Wednesday, January 26, 2011

Transverse myelitis

Transverse myelitis Transverse myelitis is presented as an inflammatory reaction of the spinal cord. Transverse myelitis may be acute, subacute and chronic. The syndrome manifests as either a bone marrow or bone marrow as the clinical syndrome in encephalomyelitis. Most often the signs are located strictly to the marrow. Transverse myelitis may be part of the array of diseases like multiple sclerosis, Devic's disease, systemic lupus erythematosus, sarcoidosis, collagen vascular disease, Sjogren's syndrome and Behcet's disease.
Causes Transverse myelitis is associated with a history of infection or recent vaccination. In most cases, the infectious agent is virus. The disease can result from infection with influenza virus, Epstein-Barr virus or cytomegalovirus, or may be the result of eruptive diseases like measles, chickenpox, rubella, mumps. May occur during anti-rabies treatment, following a microbial infection (Mycoplasma) or after infection Lueta. Transverse myelitis as the patient begins to heal appears after an infection, but infectious agents have been identified in the nervous system of infected persons. From this it follows that the disease is an autoimmune disorder triggered by infection.

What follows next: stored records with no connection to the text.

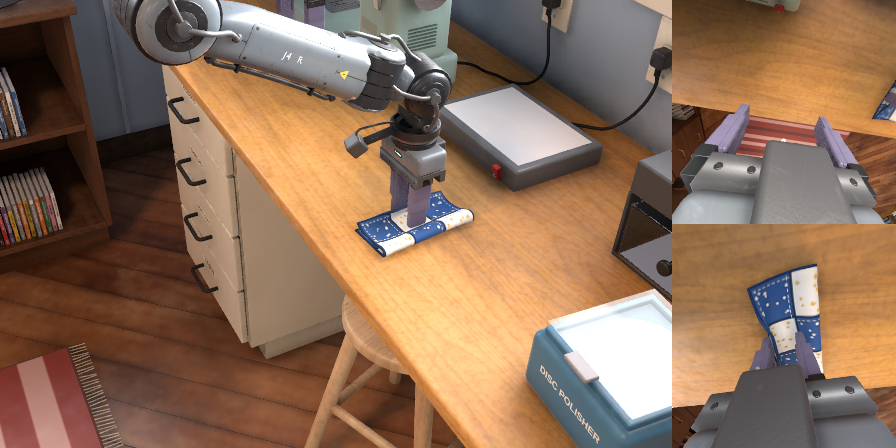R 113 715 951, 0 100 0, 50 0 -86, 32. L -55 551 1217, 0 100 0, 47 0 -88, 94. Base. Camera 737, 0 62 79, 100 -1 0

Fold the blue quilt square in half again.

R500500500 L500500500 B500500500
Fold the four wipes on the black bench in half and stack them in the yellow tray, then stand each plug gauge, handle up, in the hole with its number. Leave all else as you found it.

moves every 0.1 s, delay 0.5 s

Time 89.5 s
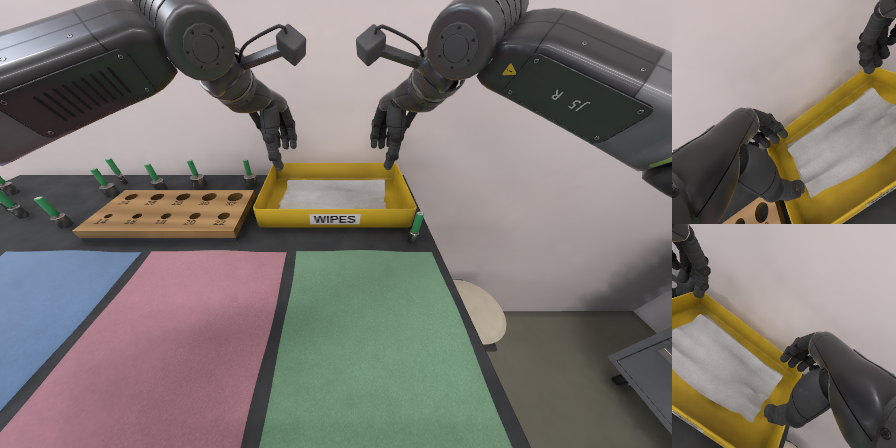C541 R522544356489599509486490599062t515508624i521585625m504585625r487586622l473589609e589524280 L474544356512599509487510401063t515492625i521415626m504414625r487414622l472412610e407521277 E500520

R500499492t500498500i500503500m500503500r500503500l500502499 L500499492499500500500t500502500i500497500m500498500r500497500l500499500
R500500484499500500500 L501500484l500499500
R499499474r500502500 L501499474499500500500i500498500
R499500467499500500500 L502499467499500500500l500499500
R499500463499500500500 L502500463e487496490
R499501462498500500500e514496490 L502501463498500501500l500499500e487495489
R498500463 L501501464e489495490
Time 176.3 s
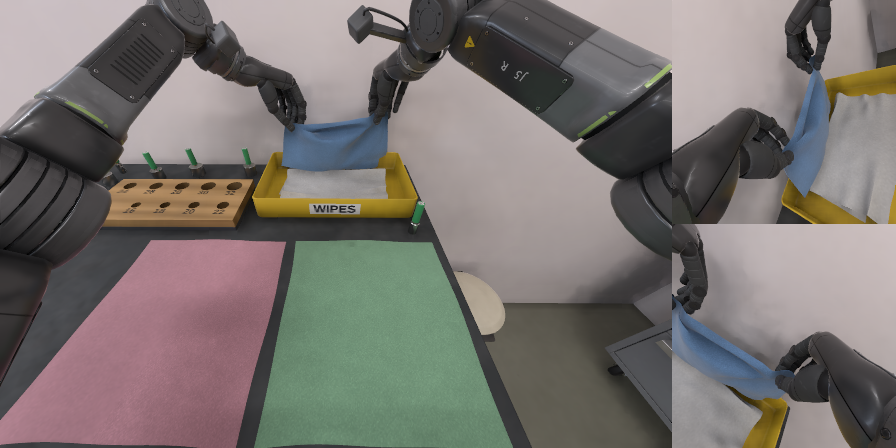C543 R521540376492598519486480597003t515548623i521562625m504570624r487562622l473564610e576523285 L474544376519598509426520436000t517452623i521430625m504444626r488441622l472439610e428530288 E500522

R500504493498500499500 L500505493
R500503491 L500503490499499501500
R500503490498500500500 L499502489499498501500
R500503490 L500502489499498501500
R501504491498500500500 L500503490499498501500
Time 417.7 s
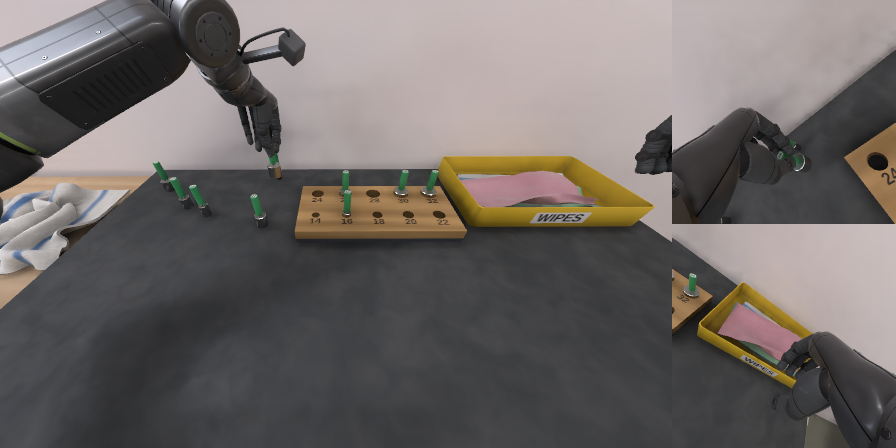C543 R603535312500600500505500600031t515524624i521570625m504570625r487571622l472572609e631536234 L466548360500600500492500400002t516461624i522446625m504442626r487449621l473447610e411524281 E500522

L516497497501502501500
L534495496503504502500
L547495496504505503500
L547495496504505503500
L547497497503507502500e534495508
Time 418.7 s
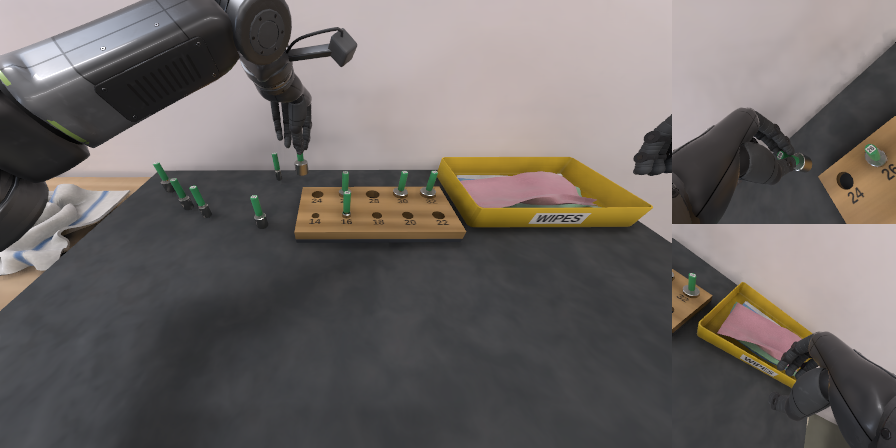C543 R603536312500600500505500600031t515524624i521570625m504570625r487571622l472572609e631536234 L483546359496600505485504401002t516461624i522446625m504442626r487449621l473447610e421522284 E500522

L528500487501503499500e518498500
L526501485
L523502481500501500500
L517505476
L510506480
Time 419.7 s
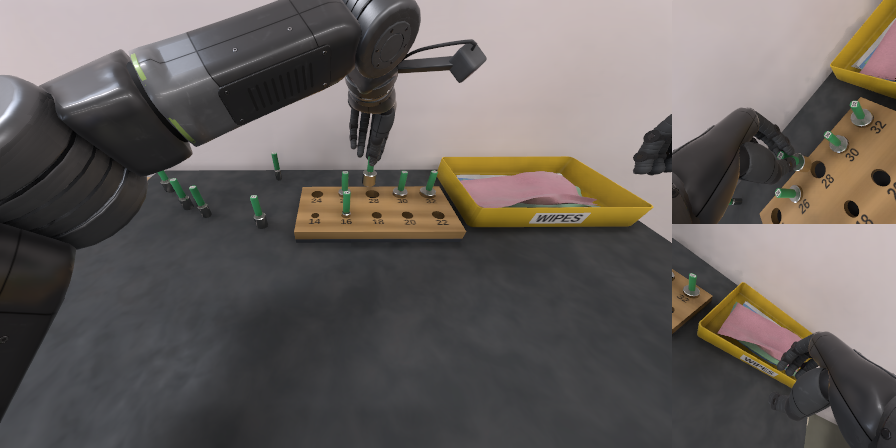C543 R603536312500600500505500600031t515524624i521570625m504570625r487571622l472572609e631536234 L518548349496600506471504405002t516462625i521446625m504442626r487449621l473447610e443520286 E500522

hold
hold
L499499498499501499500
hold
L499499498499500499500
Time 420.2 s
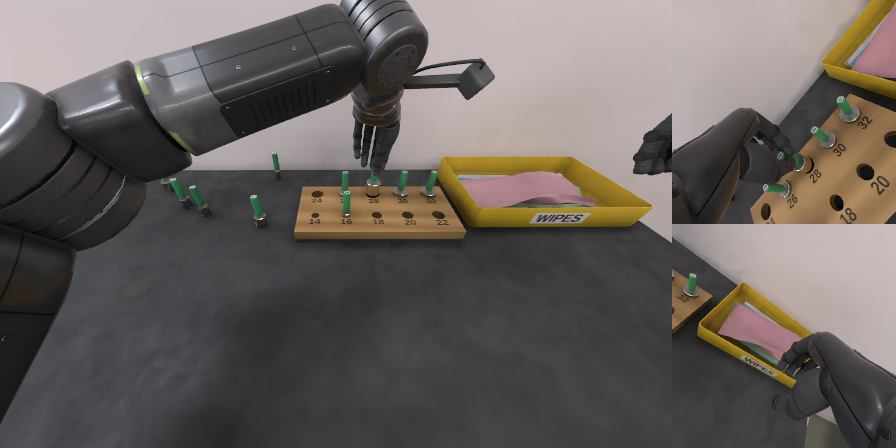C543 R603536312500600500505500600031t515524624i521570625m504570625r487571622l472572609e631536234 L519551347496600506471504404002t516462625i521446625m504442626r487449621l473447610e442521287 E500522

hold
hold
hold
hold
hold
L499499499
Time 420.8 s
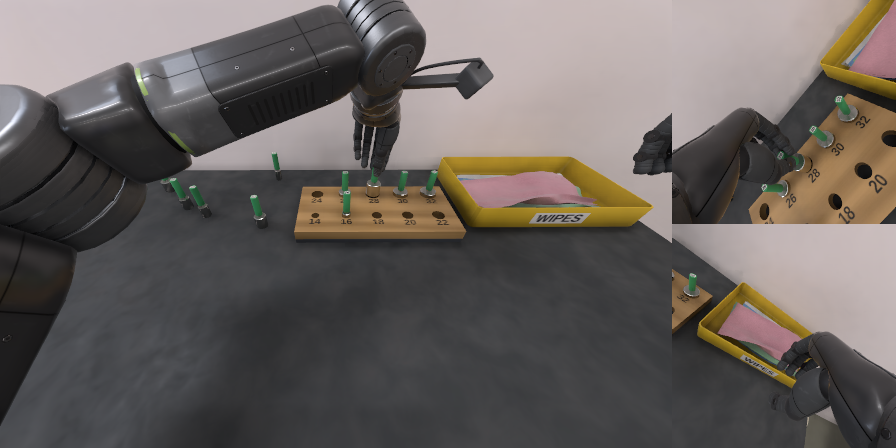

Clinical Acute form is manifested by the general signs of infectious, high temperature, pain focused nature, and posterior cervical meningiene signs. Neurological signs are installed within a few days, resulting in a syndrome of medullary transverse section. Various combinations appear paresthesia, sensitivity problems, motor paresis and sphincter disorders. Tendon reflexes are abolished. Pressure arising from the early days and tend to expand in depth and surface, can result in necrosis and denudation during film regions. If evolution is favorable, the symptoms disappear after 2-3 weeks, muscle contractions occur and Babinski sign, tendon reflexes reappear may become exaggerated. Paralysis persistent areflexia indicate necrosis of multiple spinal segments. In mild forms can only mild sensory symptoms. Severe forms of the syndrome evolves functional spinal cross sectioning. In Landry's ascending form and upper limbs are affected and paralysis of respiratory muscles occurs, and evolution is often debilitating to exitus. Subacute and chronic forms have a slow, manifesting as a chronic spastic parapareze with sphincter disturbances and no sensitivity problems. Diagnostic images in MRI (magnetic resonance imaging) show a variable marrow edemas emerge. Interruption of the blood-brain barrier in acute cases associated with perivenous inflammation translates into MRI images by increasing contrast. Required to be made a brain MRI to determine if an attack is somewhat transverse myelitis initial multiple sclerosis. Transverse myelitis in cerebrospinal fluid often presents with predominant Pleocytosis mononuclei, is slightly elevated protein level.
Treatment Mild forms resolve themselves. In the case of moderate and severe methylprednisolone is administered intravenously, followed by administration of oral prednisone. Methylprednisolone is administered in amount of 250 mg dissolved in 250 ml 5% glucose solution and administered over a period of 1-2 hours iv (intravenously) for 3 days. After the 3 days passed after administration of oral prednisone 1 mg / kg / day in single dose in the morning for the next 13 days. After the 13 days, prednisone is administered for one day in the amount of 20 mg / day, then for the next three days is administered 10 mg / day prednisone.